FN34. Because there is little case law on the application of G.L. c. 151B, § 4(4A), to a claim of interference, we look to the Massachusetts Commission Against Discrimination for guidance, even though its interpretation of G.L. c. 151B does “not carry the force of law.” See Mammone v. President & Fellows of Harvard College, 446 Mass. 657, 675 (2006), quoting from Cargill v. Harvard Univ., 60 Mass.App.Ct. 585, 594 (2004). “By including § 4(4A) in c. 151B, the Legislature intended to extend the statute’s reach beyond employer-employee interactions to encompass discriminatory conduct by third parties to which an employee could be subjected.” Massachusetts Commn. Against Discrimination v. Thomas O’Connor Constructors, MCAD No. 98-BEM-3762 (Jan. 21, 2005). See Thomas O’Connor Constructors Inc. v. Massachusetts Commn.

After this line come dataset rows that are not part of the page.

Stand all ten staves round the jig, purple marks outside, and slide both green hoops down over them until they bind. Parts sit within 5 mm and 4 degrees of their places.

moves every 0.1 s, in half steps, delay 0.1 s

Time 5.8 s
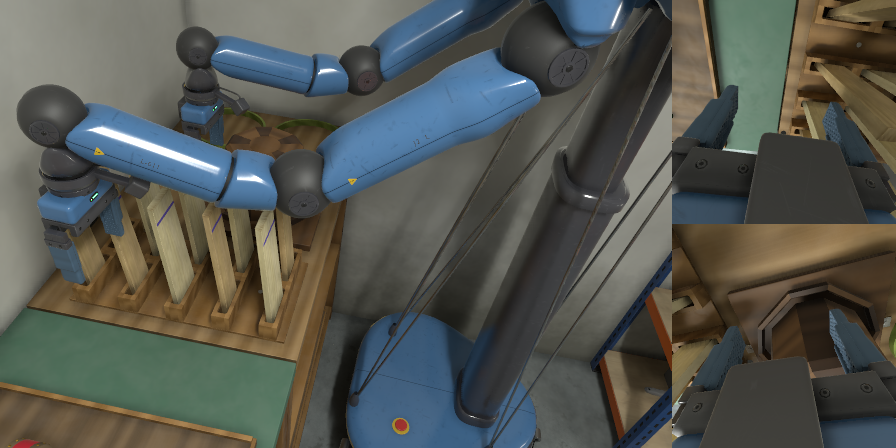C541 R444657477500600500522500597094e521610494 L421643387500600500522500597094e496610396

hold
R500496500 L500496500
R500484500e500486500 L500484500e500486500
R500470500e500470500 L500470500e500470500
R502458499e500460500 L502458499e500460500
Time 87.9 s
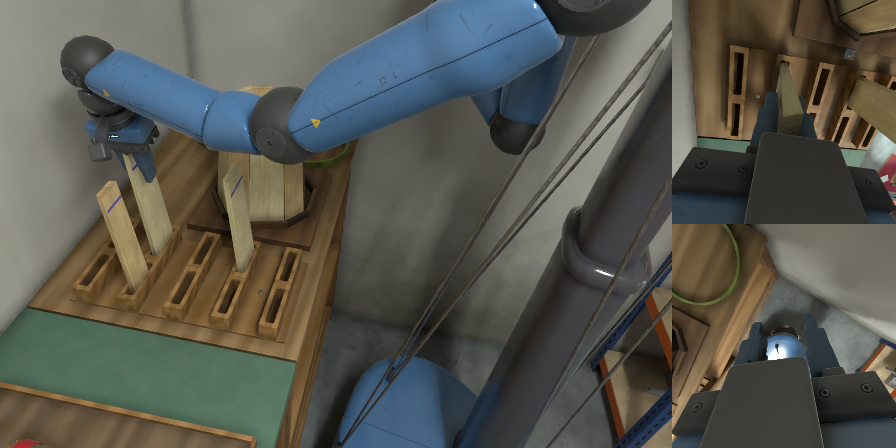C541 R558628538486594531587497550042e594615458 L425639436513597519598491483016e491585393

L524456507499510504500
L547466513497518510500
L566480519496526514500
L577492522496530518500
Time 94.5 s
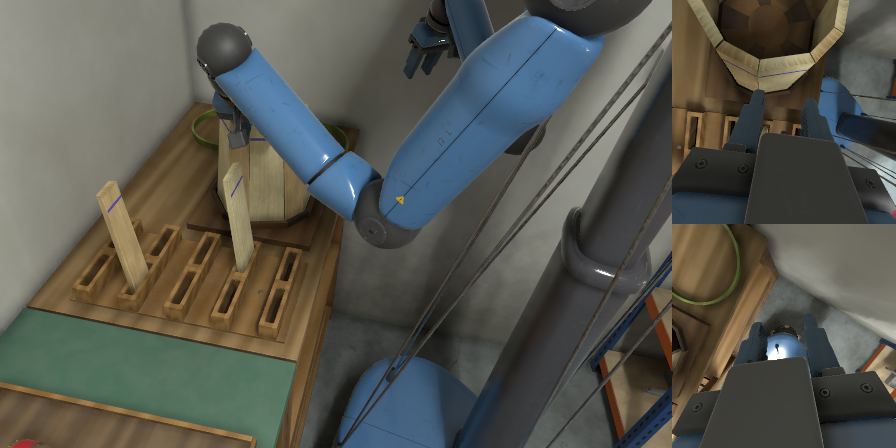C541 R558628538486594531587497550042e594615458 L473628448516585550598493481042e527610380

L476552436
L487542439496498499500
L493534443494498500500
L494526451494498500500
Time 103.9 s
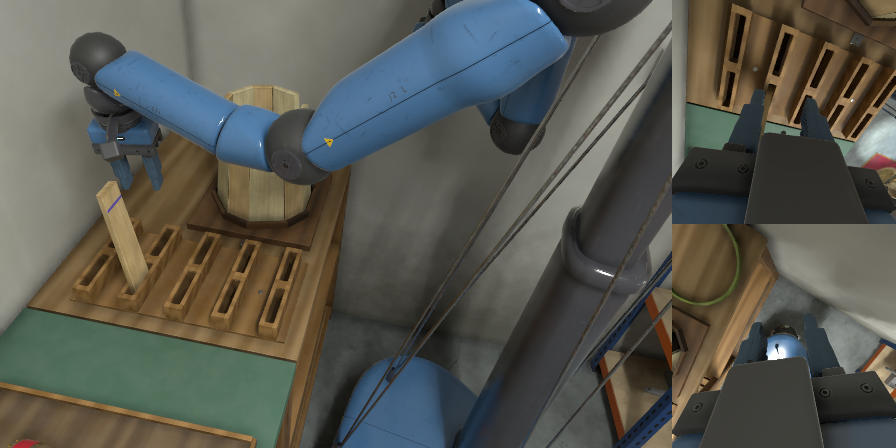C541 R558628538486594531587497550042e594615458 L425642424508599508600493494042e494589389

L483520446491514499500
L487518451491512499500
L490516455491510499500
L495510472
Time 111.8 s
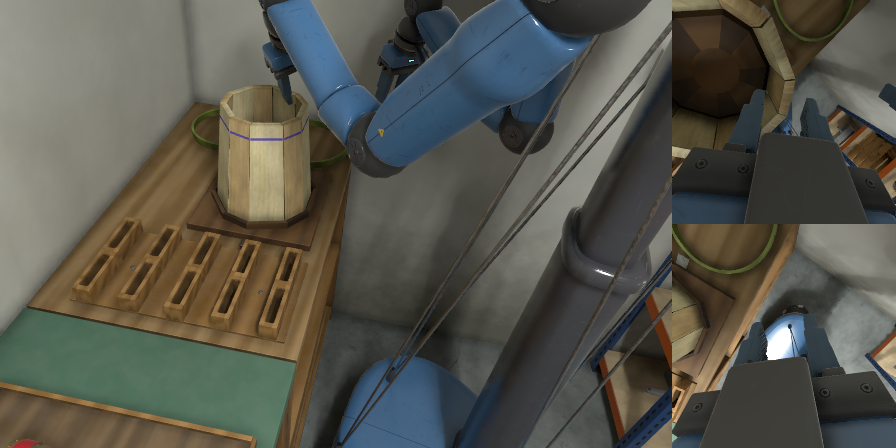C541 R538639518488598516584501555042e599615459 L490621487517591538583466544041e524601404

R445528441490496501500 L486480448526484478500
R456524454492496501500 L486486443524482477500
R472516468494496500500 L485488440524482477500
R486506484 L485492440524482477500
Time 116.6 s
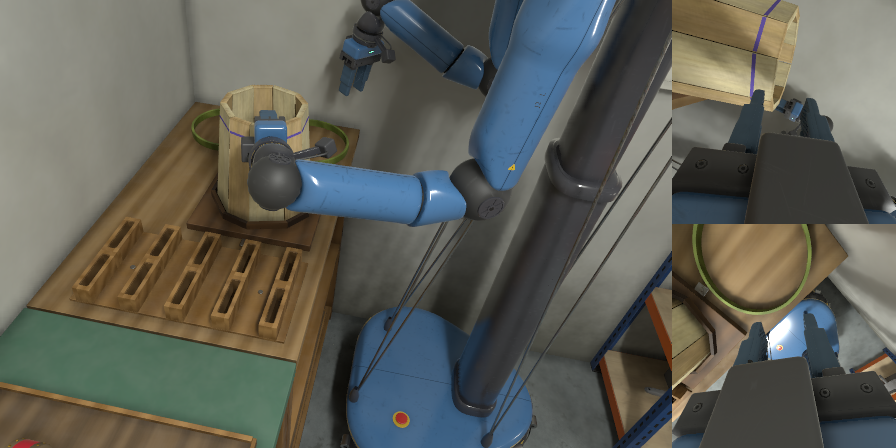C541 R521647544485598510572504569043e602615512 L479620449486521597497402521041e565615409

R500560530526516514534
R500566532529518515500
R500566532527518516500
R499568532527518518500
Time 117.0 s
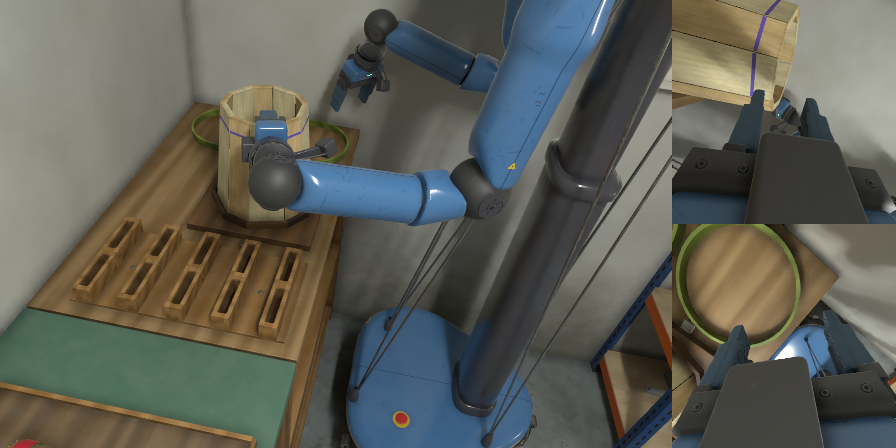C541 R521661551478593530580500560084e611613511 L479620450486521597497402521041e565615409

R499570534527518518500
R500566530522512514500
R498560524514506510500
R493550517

Against

 

Discrimination, 72 Mass.App.Ct. at 556-557. As such, § 4(4A) is best understood as a device through which an individual falling outside the scope of the definition of “employer” may otherwise be liable for conduct which the antidiscrimination statute aims to prevent. Additionally, we note that where the MCAD has imposed liability on an individual pursuant to G.L. c. 151B, § 4(4A), for interfering with the complainant’s right to work free of unlawful handicap discrimination, the complainant first had established by substantial evidence a violation of G.L. c. 151B, § 4(16). See, e.g., Woodason v. Norton Sch. Comm., MCAD No. 98-BEM-624 (Feb. 19, 2003); Bendell v. Lemax, Inc., MCAD No. 95-BEM-807 (Mar. 6, 2003); Damon v. Incre, Inc., MCAD No. 95-BEM-2594 (July 2, 2003).